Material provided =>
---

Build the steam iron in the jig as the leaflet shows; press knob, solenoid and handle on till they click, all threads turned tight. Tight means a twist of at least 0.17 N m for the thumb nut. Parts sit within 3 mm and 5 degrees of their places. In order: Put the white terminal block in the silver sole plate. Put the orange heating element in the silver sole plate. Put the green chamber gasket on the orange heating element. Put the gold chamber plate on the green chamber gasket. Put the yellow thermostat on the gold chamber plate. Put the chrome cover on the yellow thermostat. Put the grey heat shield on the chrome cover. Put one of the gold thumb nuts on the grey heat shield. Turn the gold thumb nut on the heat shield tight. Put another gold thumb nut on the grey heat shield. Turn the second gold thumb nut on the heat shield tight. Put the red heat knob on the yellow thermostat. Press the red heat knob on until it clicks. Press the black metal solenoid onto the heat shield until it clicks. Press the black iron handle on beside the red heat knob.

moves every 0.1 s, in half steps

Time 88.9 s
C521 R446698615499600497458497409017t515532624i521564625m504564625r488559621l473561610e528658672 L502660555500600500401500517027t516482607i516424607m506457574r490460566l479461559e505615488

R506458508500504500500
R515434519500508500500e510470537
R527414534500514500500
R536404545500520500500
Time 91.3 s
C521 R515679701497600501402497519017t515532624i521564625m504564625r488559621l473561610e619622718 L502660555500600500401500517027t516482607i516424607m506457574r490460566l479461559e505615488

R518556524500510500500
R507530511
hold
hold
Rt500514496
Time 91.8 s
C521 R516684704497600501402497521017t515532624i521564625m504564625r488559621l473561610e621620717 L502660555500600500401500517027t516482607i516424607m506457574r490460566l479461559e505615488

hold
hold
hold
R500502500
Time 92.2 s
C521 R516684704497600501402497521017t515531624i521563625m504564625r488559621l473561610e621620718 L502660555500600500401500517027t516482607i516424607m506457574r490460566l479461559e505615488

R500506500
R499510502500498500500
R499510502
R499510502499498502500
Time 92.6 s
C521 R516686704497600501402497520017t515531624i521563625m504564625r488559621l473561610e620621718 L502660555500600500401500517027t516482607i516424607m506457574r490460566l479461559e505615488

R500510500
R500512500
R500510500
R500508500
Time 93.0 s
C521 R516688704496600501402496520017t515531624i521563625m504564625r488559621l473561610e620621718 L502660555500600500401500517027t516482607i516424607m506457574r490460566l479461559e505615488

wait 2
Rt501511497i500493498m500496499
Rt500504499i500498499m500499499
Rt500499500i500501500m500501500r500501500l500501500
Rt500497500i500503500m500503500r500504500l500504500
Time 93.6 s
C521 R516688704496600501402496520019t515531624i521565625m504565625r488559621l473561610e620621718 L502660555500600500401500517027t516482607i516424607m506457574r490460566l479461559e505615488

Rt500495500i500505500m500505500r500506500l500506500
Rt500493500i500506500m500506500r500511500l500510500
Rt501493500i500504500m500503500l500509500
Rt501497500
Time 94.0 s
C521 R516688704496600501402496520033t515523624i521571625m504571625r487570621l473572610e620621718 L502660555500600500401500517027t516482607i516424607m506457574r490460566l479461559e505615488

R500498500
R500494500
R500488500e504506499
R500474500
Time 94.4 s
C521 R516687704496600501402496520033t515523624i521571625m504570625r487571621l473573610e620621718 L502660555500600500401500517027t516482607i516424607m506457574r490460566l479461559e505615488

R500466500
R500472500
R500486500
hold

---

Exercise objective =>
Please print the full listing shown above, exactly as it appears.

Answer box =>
Build the steam iron in the jig as the leaflet shows; press knob, solenoid and handle on till they click, all threads turned tight. Tight means a twist of at least 0.17 N m for the thumb nut. Parts sit within 3 mm and 5 degrees of their places. In order: Put the white terminal block in the silver sole plate. Put the orange heating element in the silver sole plate. Put the green chamber gasket on the orange heating element. Put the gold chamber plate on the green chamber gasket. Put the yellow thermostat on the gold chamber plate. Put the chrome cover on the yellow thermostat. Put the grey heat shield on the chrome cover. Put one of the gold thumb nuts on the grey heat shield. Turn the gold thumb nut on the heat shield tight. Put another gold thumb nut on the grey heat shield. Turn the second gold thumb nut on the heat shield tight. Put the red heat knob on the yellow thermostat. Press the red heat knob on until it clicks. Press the black metal solenoid onto the heat shield until it clicks. Press the black iron handle on beside the red heat knob.

moves every 0.1 s, in half steps

Time 88.9 s
C521 R446698615499600497458497409017t515532624i521564625m504564625r488559621l473561610e528658672 L502660555500600500401500517027t516482607i516424607m506457574r490460566l479461559e505615488

R506458508500504500500
R515434519500508500500e510470537
R527414534500514500500
R536404545500520500500
Time 91.3 s
C521 R515679701497600501402497519017t515532624i521564625m504564625r488559621l473561610e619622718 L502660555500600500401500517027t516482607i516424607m506457574r490460566l479461559e505615488

R518556524500510500500
R507530511
hold
hold
Rt500514496
Time 91.8 s
C521 R516684704497600501402497521017t515532624i521564625m504564625r488559621l473561610e621620717 L502660555500600500401500517027t516482607i516424607m506457574r490460566l479461559e505615488

hold
hold
hold
R500502500
Time 92.2 s
C521 R516684704497600501402497521017t515531624i521563625m504564625r488559621l473561610e621620718 L502660555500600500401500517027t516482607i516424607m506457574r490460566l479461559e505615488

R500506500
R499510502500498500500
R499510502
R499510502499498502500
Time 92.6 s
C521 R516686704497600501402497520017t515531624i521563625m504564625r488559621l473561610e620621718 L502660555500600500401500517027t516482607i516424607m506457574r490460566l479461559e505615488

R500510500
R500512500
R500510500
R500508500
Time 93.0 s
C521 R516688704496600501402496520017t515531624i521563625m504564625r488559621l473561610e620621718 L502660555500600500401500517027t516482607i516424607m506457574r490460566l479461559e505615488

wait 2
Rt501511497i500493498m500496499
Rt500504499i500498499m500499499
Rt500499500i500501500m500501500r500501500l500501500
Rt500497500i500503500m500503500r500504500l500504500
Time 93.6 s
C521 R516688704496600501402496520019t515531624i521565625m504565625r488559621l473561610e620621718 L502660555500600500401500517027t516482607i516424607m506457574r490460566l479461559e505615488

Rt500495500i500505500m500505500r500506500l500506500
Rt500493500i500506500m500506500r500511500l500510500
Rt501493500i500504500m500503500l500509500
Rt501497500
Time 94.0 s
C521 R516688704496600501402496520033t515523624i521571625m504571625r487570621l473572610e620621718 L502660555500600500401500517027t516482607i516424607m506457574r490460566l479461559e505615488

R500498500
R500494500
R500488500e504506499
R500474500
Time 94.4 s
C521 R516687704496600501402496520033t515523624i521571625m504570625r487571621l473573610e620621718 L502660555500600500401500517027t516482607i516424607m506457574r490460566l479461559e505615488

R500466500
R500472500
R500486500
hold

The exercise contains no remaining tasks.